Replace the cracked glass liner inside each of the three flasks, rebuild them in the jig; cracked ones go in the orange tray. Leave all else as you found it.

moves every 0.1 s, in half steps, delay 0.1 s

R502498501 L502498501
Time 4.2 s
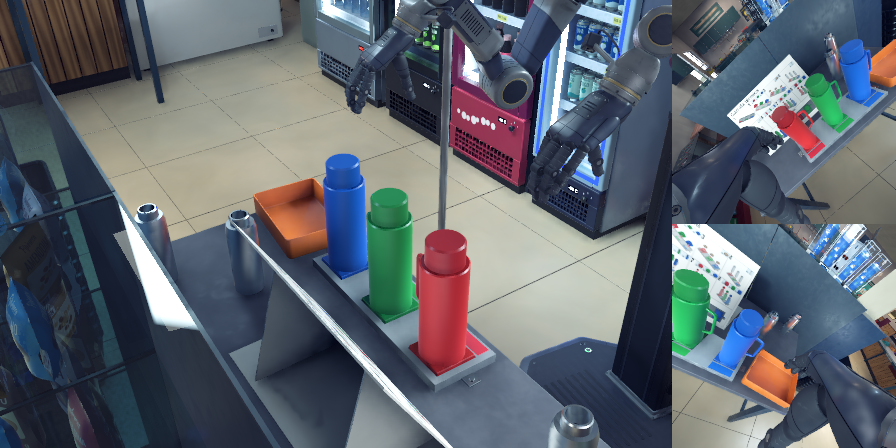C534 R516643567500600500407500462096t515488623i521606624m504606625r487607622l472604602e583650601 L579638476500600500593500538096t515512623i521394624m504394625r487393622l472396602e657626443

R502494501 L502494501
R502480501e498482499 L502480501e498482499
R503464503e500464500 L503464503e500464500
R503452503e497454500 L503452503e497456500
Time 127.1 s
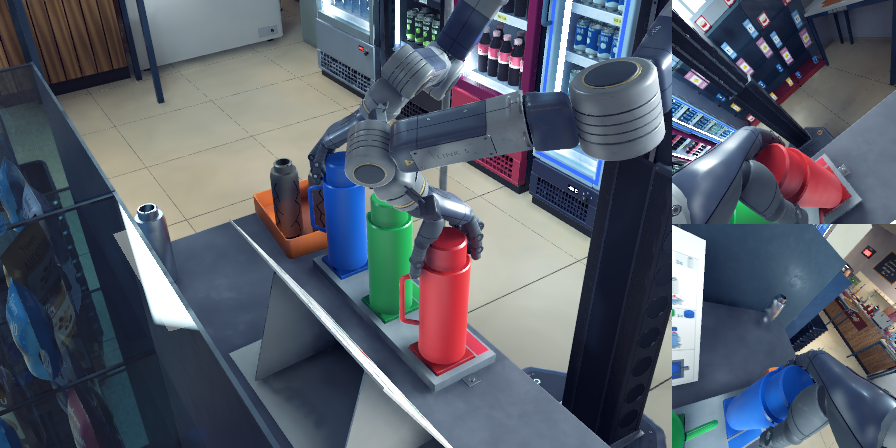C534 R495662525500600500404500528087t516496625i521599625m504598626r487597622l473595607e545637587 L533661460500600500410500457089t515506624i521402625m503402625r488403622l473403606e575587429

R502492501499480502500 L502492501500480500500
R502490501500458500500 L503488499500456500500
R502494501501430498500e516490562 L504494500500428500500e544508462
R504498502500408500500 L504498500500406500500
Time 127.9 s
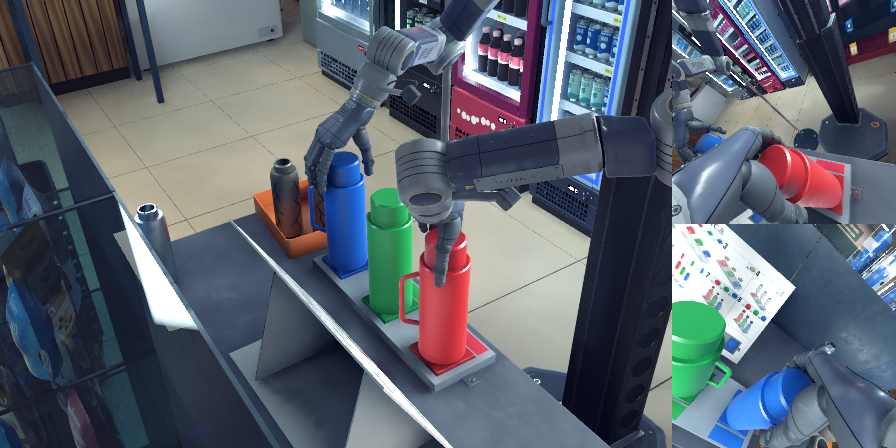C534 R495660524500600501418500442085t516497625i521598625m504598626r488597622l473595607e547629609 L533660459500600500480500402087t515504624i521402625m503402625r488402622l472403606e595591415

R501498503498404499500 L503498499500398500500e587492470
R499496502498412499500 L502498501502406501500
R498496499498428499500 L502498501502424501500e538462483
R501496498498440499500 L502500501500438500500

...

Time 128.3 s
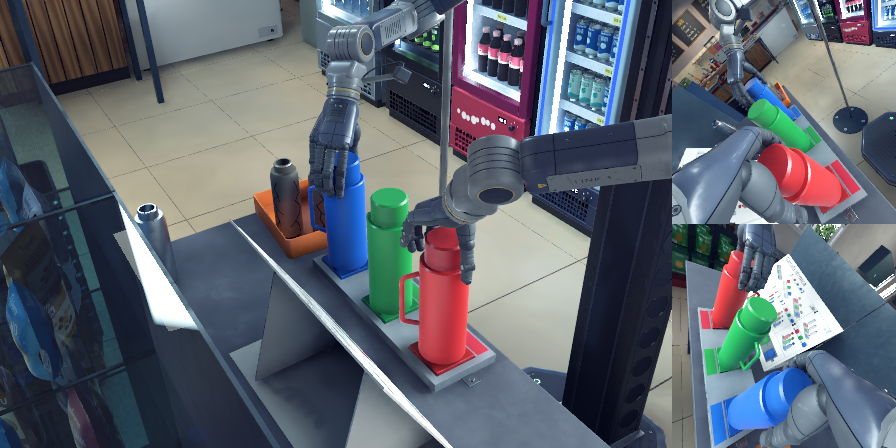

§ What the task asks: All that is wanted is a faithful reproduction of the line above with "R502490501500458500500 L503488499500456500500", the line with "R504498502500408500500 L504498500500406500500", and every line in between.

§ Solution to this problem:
R502490501500458500500 L503488499500456500500
R502494501501430498500e516490562 L504494500500428500500e544508462
R504498502500408500500 L504498500500406500500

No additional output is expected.